I have a question about the selection consistency of Lasso regression in a setting with two predictors, where the first predictor has a very strong influence and the second predictor has no influence on the outcome. I am interested in how often - depending on the sample size $n$ - Lasso sets the weight of the second predictor to zero.

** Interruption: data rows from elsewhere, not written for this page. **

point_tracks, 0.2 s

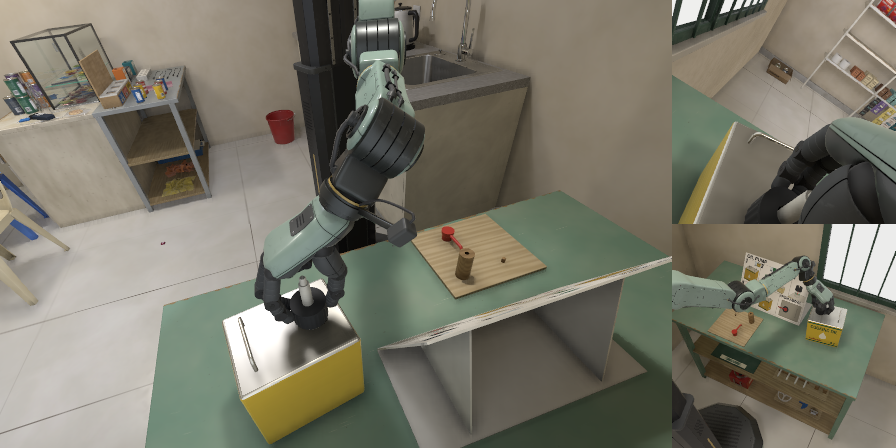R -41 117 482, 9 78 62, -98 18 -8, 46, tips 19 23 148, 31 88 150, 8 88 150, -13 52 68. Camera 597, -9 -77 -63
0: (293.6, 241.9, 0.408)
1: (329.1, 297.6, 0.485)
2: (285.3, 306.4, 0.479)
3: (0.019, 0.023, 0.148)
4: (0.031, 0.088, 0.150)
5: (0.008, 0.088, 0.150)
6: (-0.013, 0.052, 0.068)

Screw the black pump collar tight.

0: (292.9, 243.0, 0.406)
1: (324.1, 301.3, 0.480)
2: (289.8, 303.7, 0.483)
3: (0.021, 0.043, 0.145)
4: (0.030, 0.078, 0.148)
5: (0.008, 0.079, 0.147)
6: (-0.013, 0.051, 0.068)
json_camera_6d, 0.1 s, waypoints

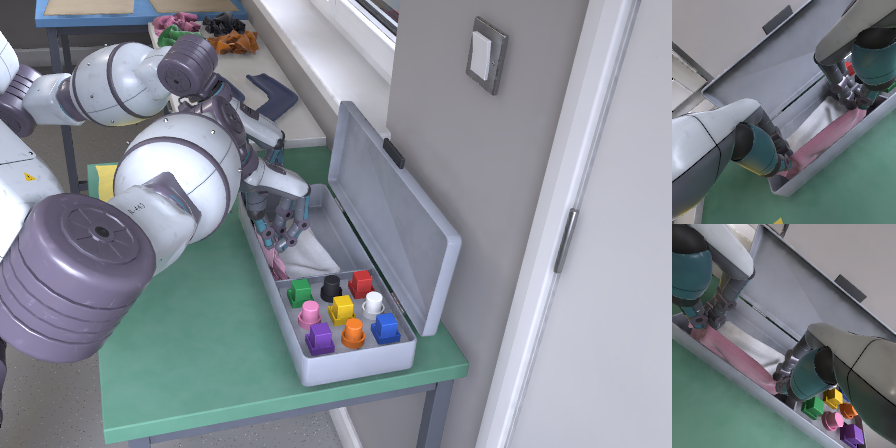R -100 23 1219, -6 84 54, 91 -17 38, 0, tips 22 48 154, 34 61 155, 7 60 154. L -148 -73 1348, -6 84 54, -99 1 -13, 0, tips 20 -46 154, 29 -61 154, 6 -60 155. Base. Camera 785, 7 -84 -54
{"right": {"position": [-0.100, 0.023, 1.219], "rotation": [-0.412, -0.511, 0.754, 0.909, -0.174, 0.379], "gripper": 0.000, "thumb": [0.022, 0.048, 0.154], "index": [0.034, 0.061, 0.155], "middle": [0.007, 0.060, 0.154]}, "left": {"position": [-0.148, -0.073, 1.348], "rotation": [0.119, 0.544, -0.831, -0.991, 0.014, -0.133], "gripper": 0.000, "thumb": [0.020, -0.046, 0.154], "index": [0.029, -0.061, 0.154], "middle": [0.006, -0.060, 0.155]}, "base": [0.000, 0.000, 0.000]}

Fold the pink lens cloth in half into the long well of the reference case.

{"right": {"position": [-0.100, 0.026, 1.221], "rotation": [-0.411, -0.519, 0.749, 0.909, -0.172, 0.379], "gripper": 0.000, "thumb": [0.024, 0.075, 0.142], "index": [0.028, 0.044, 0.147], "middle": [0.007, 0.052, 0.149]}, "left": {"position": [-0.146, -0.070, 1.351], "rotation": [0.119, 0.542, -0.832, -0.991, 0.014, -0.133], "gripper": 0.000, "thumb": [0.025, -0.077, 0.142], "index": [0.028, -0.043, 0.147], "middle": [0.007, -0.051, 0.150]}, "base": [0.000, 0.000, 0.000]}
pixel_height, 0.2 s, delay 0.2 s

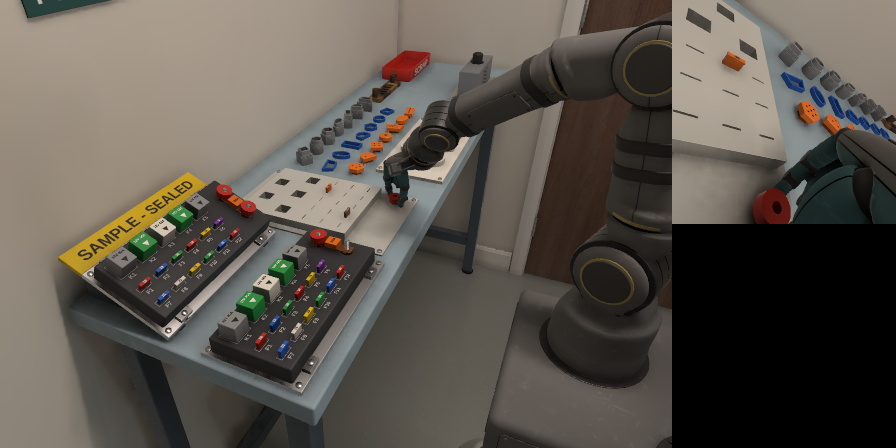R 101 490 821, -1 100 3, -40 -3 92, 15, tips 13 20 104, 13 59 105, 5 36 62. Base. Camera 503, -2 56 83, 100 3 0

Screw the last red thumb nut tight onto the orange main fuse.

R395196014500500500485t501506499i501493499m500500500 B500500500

In R, this can be simulated very easily with the following code
library( glmnet )
p <- 2
n <- c( 50, 100, 250, 500, 1000, 2000, 3000, 5000, 10000, 20000 )
b <- c( 0.8, 0 )
nrep <- 500
results <- NULL
for ( nn in 1:length( n ) ) {
tmpN <- n[nn]
for ( ii in 1:nrep ) {
#- generate data:
X <- matrix( rnorm( tmpN*p, 0, 1 ), ncol = 2 )
y <- X%*%b + rnorm( tmpN, 0, 0.36 )
#- initialize glmnet:
fit <- glmnet( x = X, y = y, family="gaussian", type.measure = "mse",
alpha = 1 )
#- cross-validition:
fit.cv <- cv.glmnet( x = X, y = y, family="gaussian", grouped = FALSE,
type.measure = "mse", nfolds = 10, alpha = 1 )
#- compute lambda_min:
lambda_min <- fit.cv$lambda.min
est.lambda_min <- as.matrix( coef( fit, s = lambda_min ) )
#- make output:
results <- rbind( results, data.frame( n = tmpN, id = ii,
b1 = est.lambda_min[2], b2 = est.lambda_min[3],
lambda_min = lambda_min ) )
}
}
results$indb1 <- ifelse( results$b1 != 0, 1, 0 )
results$indb2 <- ifelse( results$b2 == 0, 1, 0 )
aggregate( results[,-c(1:2)], by = list( n = results$n ), mean )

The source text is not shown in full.